Во второй половине 70-х годов в Калуге сложился неформальный кружок людей, обсуждавших философские, религиозные, исторические, культурные и политические проблемы, запрещенную тогда литературу – «самиздат», читавших друг другу свои собственные сочинения. Входили туда писатели, поэты, философы, богословы, историки (многие еще были тогда студентами) из Москвы, Калуги, Обнинска, Екатеринбурга. «Мозгом» этого кружка был умерший в прошлом году калужанин философ Всеволод Всеволодович Катагощин; «сердцем» же кампании была Олеся Запальская. «Ведь ты была – животворенье всего, что около тебя», – напишет после ее смерти московский поэт Евгений Поляков.
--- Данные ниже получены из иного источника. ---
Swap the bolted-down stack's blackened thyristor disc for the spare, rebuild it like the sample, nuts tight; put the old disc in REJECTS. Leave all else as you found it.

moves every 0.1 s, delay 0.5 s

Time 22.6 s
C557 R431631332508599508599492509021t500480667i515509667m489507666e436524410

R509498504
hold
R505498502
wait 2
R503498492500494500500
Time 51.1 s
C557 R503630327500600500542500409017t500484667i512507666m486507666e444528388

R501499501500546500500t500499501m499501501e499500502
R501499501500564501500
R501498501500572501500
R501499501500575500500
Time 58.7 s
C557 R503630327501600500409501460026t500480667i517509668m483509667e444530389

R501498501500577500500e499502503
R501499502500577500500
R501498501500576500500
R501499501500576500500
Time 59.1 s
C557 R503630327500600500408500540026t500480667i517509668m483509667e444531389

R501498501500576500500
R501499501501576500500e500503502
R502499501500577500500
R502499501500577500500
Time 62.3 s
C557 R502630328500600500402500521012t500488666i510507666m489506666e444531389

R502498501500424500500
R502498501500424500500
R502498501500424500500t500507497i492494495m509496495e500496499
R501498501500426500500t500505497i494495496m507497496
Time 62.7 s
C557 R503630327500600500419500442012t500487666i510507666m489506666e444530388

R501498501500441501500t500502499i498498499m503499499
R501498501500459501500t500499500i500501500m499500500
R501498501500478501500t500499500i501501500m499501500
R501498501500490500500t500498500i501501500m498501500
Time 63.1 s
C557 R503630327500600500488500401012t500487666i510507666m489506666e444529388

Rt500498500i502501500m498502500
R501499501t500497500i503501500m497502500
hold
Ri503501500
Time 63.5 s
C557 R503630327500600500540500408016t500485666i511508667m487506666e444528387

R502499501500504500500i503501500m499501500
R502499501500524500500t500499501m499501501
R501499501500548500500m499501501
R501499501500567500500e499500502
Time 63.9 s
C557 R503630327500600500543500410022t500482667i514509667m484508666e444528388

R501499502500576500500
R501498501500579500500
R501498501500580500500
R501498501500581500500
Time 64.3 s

Ни политикой в прямом смысле этого слова, ни диссидентством – правозащитным движением – эти люди вовсе не занимались. Целью их было осмысление жизни, окружающей действительности, творчество. По-иному на это смотрело КГБ. Калужские блюстители госбезопасности решили раскрыть крупный антисоветский заговор, во главе которого стоял морской офицер (один из членов кружка – Дмитрий Марков – действительно когда-то служил на флоте). В 1982-м году был арестован и осужден на полтора года за распространение антисоветской литературы Анатолий Верховский. По его делу начались повальные обыски. У Олеси обыск длился три дня. Было изъято четыре мешка «запрещенной» литературы – 277 предметов в 20-ти пакетах с разного рода материалами (курьез состоял в том, что никто из обычных граждан СССР не знал, какие именно книги являлись запрещенными, узнавали об этом лишь на суде).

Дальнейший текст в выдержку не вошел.